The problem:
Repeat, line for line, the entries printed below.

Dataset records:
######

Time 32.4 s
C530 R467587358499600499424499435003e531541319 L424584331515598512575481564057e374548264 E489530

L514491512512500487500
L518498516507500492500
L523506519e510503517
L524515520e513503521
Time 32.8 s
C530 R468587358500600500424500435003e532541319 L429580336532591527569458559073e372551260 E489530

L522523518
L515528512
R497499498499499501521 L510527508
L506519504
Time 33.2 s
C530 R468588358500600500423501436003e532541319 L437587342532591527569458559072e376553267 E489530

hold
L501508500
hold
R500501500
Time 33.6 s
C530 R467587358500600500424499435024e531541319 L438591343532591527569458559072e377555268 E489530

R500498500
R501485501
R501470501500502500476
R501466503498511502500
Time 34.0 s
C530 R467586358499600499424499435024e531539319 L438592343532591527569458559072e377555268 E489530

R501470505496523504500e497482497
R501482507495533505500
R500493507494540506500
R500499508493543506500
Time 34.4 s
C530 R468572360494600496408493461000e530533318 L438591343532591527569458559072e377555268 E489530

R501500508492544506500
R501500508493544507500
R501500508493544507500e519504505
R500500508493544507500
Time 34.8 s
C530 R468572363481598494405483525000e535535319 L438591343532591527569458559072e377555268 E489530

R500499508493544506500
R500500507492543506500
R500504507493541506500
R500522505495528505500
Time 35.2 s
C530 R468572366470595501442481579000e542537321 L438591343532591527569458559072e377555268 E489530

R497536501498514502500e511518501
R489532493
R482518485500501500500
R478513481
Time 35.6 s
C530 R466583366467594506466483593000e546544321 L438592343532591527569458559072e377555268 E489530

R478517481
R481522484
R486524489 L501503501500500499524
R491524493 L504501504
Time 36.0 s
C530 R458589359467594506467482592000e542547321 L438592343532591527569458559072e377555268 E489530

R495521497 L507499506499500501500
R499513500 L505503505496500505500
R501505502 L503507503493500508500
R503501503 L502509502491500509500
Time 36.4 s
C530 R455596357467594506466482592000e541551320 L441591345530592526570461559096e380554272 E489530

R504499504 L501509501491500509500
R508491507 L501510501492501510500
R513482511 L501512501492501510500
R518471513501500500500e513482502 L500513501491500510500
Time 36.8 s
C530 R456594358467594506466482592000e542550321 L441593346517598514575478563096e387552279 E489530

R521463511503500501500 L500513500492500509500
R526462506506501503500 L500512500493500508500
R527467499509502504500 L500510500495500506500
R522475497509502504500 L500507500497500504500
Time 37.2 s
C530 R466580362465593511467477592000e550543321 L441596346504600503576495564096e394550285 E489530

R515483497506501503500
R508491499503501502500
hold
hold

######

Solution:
Time 32.4 s
C530 R467587358499600499424499435003e531541319 L424584331515598512575481564057e374548264 E489530

L514491512512500487500
L518498516507500492500
L523506519e510503517
L524515520e513503521
Time 32.8 s
C530 R468587358500600500424500435003e532541319 L429580336532591527569458559073e372551260 E489530

L522523518
L515528512
R497499498499499501521 L510527508
L506519504
Time 33.2 s
C530 R468588358500600500423501436003e532541319 L437587342532591527569458559072e376553267 E489530

hold
L501508500
hold
R500501500
Time 33.6 s
C530 R467587358500600500424499435024e531541319 L438591343532591527569458559072e377555268 E489530

R500498500
R501485501
R501470501500502500476
R501466503498511502500
Time 34.0 s
C530 R467586358499600499424499435024e531539319 L438592343532591527569458559072e377555268 E489530

R501470505496523504500e497482497
R501482507495533505500
R500493507494540506500
R500499508493543506500
Time 34.4 s
C530 R468572360494600496408493461000e530533318 L438591343532591527569458559072e377555268 E489530

R501500508492544506500
R501500508493544507500
R501500508493544507500e519504505
R500500508493544507500
Time 34.8 s
C530 R468572363481598494405483525000e535535319 L438591343532591527569458559072e377555268 E489530

R500499508493544506500
R500500507492543506500
R500504507493541506500
R500522505495528505500
Time 35.2 s
C530 R468572366470595501442481579000e542537321 L438591343532591527569458559072e377555268 E489530

R497536501498514502500e511518501
R489532493
R482518485500501500500
R478513481
Time 35.6 s
C530 R466583366467594506466483593000e546544321 L438592343532591527569458559072e377555268 E489530

R478517481
R481522484
R486524489 L501503501500500499524
R491524493 L504501504
Time 36.0 s
C530 R458589359467594506467482592000e542547321 L438592343532591527569458559072e377555268 E489530

R495521497 L507499506499500501500
R499513500 L505503505496500505500
R501505502 L503507503493500508500
R503501503 L502509502491500509500
Time 36.4 s
C530 R455596357467594506466482592000e541551320 L441591345530592526570461559096e380554272 E489530

R504499504 L501509501491500509500
R508491507 L501510501492501510500
R513482511 L501512501492501510500
R518471513501500500500e513482502 L500513501491500510500
Time 36.8 s
C530 R456594358467594506466482592000e542550321 L441593346517598514575478563096e387552279 E489530

R521463511503500501500 L500513500492500509500
R526462506506501503500 L500512500493500508500
R527467499509502504500 L500510500495500506500
R522475497509502504500 L500507500497500504500
Time 37.2 s
C530 R466580362465593511467477592000e550543321 L441596346504600503576495564096e394550285 E489530

R515483497506501503500
R508491499503501502500
hold
hold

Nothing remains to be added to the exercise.